I need to bulk upload a large amount of data (about 7,000,000 records) to a PostgreSQL database using libpqxx . I read the documentation on how to populate the database , but I'm not sure how to use it in my case. At first I can’t use the files, so COPY in the database is out of the question. In addition, the database and the table that I load should function while I import.
The scenario is as follows: we get a file with all the data (including existing records) from another application at regular intervals (about once a month). Due to the number of records, it is simply impossible to check each record for existence, and we just do a bulk insert of new data (after preliminary processing).

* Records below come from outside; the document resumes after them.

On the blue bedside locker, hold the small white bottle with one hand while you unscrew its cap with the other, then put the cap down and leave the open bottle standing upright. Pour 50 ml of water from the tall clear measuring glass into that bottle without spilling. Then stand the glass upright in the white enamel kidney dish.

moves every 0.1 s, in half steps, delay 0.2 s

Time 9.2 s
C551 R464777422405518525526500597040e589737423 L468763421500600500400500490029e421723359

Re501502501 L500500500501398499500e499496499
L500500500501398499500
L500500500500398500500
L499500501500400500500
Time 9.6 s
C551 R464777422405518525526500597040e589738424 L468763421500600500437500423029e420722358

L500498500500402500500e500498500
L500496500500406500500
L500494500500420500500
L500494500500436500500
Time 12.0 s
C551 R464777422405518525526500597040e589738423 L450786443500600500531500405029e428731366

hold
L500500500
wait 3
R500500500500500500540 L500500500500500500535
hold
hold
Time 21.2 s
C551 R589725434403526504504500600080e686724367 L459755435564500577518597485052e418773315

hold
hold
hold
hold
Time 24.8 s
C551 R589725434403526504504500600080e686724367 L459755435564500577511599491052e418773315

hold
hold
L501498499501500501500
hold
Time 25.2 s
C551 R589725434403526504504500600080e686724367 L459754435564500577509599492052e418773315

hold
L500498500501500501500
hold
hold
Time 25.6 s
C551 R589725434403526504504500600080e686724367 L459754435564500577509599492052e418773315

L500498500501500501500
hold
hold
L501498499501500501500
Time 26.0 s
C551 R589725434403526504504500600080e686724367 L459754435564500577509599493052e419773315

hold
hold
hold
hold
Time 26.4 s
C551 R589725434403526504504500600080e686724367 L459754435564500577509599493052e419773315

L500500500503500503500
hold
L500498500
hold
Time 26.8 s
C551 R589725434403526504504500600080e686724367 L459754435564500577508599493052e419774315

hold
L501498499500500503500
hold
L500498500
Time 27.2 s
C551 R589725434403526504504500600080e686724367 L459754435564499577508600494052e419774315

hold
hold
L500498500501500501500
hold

Currently, for this, I create a new table, insert data using the tablewriter from libpqxx (without a transaction), and then in the transaction I rename the old table and the new table to the right place.
We also need to not only do this for one table, but also for several tables with different locations. So I tried to separate the table entry from the date parsing. Now I just need to separate the table creation. For this I use
create temporary table foo_temp (like foo including indexes including defaults including constraints );
This way I get a table similar to foo, and I don’t really need to know the layout in the place where I am writing. However, this leaves me with the problem that this will lead to the creation of a table with indexes, and the limitations and guidance above say that indexes will make bulk insert slow. However, if I discard indexes and constraints (or do not copy them first), I need a way to recreate them in the same estate that they set for the original table.
Any good tips on how to handle this quickly?
EDIT:
Companion: while playing with the database, I just noticed that the CREATE TABLEabove will not copy any foreign key restrictions, so I also need to manually specify them. Or is there a way to deal with them along with all the other restrictions?